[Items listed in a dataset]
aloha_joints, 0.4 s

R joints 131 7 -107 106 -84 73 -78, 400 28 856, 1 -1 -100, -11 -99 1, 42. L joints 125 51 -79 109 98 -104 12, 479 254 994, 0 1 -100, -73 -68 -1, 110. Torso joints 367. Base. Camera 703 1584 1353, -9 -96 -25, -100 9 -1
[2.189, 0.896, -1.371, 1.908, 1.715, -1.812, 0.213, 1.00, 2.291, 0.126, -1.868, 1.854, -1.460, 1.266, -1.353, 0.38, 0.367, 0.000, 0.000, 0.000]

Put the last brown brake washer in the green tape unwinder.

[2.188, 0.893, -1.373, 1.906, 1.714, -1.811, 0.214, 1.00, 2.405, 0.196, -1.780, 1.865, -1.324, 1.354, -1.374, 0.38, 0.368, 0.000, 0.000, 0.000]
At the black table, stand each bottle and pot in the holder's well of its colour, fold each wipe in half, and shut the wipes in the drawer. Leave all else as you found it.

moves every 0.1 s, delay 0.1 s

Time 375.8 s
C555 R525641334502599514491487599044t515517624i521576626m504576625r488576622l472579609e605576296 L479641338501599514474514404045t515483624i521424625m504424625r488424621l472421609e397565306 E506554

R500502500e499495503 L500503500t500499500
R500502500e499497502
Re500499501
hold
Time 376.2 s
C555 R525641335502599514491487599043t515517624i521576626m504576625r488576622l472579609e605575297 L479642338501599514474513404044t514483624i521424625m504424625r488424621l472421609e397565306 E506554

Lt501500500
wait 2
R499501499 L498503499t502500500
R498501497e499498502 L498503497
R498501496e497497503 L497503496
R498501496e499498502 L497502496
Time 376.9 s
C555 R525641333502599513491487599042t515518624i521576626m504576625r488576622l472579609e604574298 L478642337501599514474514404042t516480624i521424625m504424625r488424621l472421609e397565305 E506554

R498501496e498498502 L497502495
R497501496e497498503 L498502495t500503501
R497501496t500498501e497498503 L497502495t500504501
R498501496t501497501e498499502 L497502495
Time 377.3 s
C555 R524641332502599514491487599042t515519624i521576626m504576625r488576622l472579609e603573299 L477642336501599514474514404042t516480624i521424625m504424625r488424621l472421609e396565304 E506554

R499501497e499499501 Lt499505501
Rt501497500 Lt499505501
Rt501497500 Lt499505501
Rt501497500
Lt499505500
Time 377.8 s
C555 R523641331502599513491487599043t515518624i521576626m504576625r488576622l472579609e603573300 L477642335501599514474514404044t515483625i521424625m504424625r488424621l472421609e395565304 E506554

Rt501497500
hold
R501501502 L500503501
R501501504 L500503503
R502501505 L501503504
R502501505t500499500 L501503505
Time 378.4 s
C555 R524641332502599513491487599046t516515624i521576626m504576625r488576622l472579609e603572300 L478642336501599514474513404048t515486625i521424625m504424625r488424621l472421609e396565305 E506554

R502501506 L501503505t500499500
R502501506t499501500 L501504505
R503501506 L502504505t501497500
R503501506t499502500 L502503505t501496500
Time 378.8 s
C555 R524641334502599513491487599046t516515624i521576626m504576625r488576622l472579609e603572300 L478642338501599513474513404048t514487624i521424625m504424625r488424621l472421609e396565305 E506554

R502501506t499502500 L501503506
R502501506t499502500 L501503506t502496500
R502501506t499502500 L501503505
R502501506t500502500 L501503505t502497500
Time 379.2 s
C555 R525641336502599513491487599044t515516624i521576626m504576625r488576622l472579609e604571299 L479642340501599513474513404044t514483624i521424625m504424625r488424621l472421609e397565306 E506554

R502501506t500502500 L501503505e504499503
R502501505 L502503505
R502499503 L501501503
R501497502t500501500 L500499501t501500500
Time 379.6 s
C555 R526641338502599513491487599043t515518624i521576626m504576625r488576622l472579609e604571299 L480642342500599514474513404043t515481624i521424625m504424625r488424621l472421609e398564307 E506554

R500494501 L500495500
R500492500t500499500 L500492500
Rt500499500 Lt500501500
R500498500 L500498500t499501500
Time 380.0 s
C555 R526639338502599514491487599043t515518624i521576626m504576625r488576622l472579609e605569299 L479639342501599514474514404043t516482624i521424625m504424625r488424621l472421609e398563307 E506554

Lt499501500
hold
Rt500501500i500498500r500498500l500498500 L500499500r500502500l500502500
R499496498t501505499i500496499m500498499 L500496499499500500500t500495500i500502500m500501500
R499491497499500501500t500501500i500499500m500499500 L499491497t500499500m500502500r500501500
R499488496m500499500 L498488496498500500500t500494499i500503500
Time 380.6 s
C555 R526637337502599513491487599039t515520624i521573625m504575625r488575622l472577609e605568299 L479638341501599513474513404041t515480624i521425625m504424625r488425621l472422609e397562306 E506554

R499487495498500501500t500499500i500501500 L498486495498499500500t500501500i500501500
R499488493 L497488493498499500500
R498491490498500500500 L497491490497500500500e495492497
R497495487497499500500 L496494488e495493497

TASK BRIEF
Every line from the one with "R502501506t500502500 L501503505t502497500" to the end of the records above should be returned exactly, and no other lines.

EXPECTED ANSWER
R502501506t500502500 L501503505t502497500
Time 379.2 s
C555 R525641336502599513491487599044t515516624i521576626m504576625r488576622l472579609e604571299 L479642340501599513474513404044t514483624i521424625m504424625r488424621l472421609e397565306 E506554

R502501506t500502500 L501503505e504499503
R502501505 L502503505
R502499503 L501501503
R501497502t500501500 L500499501t501500500
Time 379.6 s
C555 R526641338502599513491487599043t515518624i521576626m504576625r488576622l472579609e604571299 L480642342500599514474513404043t515481624i521424625m504424625r488424621l472421609e398564307 E506554

R500494501 L500495500
R500492500t500499500 L500492500
Rt500499500 Lt500501500
R500498500 L500498500t499501500
Time 380.0 s
C555 R526639338502599514491487599043t515518624i521576626m504576625r488576622l472579609e605569299 L479639342501599514474514404043t516482624i521424625m504424625r488424621l472421609e398563307 E506554

Lt499501500
hold
Rt500501500i500498500r500498500l500498500 L500499500r500502500l500502500
R499496498t501505499i500496499m500498499 L500496499499500500500t500495500i500502500m500501500
R499491497499500501500t500501500i500499500m500499500 L499491497t500499500m500502500r500501500
R499488496m500499500 L498488496498500500500t500494499i500503500
Time 380.6 s
C555 R526637337502599513491487599039t515520624i521573625m504575625r488575622l472577609e605568299 L479638341501599513474513404041t515480624i521425625m504424625r488425621l472422609e397562306 E506554

R499487495498500501500t500499500i500501500 L498486495498499500500t500501500i500501500
R499488493 L497488493498499500500
R498491490498500500500 L497491490497500500500e495492497
R497495487497499500500 L496494488e495493497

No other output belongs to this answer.